Literature DB >> 8339398

Low doses of scopolamine increase cardiac vagal tone in the acute phase of myocardial infarction.

B Casadei1, A Pipilis, F Sessa, J Conway, P Sleight.   

Abstract

BACKGROUND: Reduced cardiac vagal tone in patients with myocardial infarction (MI) is associated with a high risk of sudden death. Muscarinic blocking agents in small doses induce a paradoxical increase in cardiac vagal activity in normal subjects. We tested whether low doses of scopolamine delivered transdermally enhance tonic and reflex cardiac vagal activity in patients in the acute phase of MI. METHODS AND
RESULTS: Patients were randomized to a scopolamine (n = 17) or a placebo patch (n = 19) in a double-blind fashion 4.20 +/- 0.18 days after acute MI. Cardiac vagal activity was assessed by testing the arterial baroreflex sensitivity (BRS) using the phenylephrine method and by power spectral analysis of the RR interval variability.

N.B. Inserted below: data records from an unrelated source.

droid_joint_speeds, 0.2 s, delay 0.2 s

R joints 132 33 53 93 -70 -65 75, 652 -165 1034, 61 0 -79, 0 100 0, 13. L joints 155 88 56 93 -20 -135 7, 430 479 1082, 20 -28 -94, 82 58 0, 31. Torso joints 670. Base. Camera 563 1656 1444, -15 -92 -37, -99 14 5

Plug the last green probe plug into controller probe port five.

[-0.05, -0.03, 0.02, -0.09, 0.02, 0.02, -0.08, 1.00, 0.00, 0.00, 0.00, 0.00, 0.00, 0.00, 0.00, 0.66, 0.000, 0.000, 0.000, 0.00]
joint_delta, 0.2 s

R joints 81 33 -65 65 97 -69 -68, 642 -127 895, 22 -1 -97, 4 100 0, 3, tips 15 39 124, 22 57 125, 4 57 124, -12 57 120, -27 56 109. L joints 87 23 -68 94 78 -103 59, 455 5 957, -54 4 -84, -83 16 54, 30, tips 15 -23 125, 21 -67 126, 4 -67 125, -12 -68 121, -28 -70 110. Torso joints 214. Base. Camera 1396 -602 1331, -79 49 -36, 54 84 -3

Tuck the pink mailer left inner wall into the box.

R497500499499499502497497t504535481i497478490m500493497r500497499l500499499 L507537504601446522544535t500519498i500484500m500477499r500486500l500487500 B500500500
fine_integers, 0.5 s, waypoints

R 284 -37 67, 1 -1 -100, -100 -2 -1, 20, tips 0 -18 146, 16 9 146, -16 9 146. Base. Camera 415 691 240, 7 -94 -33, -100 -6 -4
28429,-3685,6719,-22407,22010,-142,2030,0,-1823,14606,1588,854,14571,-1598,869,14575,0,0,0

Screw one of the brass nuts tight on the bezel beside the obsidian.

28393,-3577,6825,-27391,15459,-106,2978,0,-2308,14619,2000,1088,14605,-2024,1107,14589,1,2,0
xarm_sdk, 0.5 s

Twenty-four hours after scopolamine, we found a significant increase in BRS (from 7.05 +/- 1.21 to 13.99 +/- 2.33 ms/mm Hg, P < .05) and in RR variability, expressed as the mean standard deviation of 512 normal consecutive RR intervals (from 18.09 +/- 2.64 to 31.16 +/- 4.16 milliseconds, P < .05). The amplitude of respiratory sinus arrhythmia, measured by the absolute power of the high-frequency spectral component, was also enhanced (from 62.55 +/- 21.49 to 305.33 +/- 95.68 milliseconds squared, P < .05), whereas the power in the low-frequency spectral component of the RR variability, which results from the interaction between cardiac sympathetic and vagal activity, did not change significantly (from 73.12 +/- 24.44 to 126.46 +/- 44.29 milliseconds squared, P = .93).
CONCLUSIONS: In patients in the acute phase of MI, low doses of scopolamine cause a sustained increase in cardiac vagal tone and improve the autonomic indices associated with mortality.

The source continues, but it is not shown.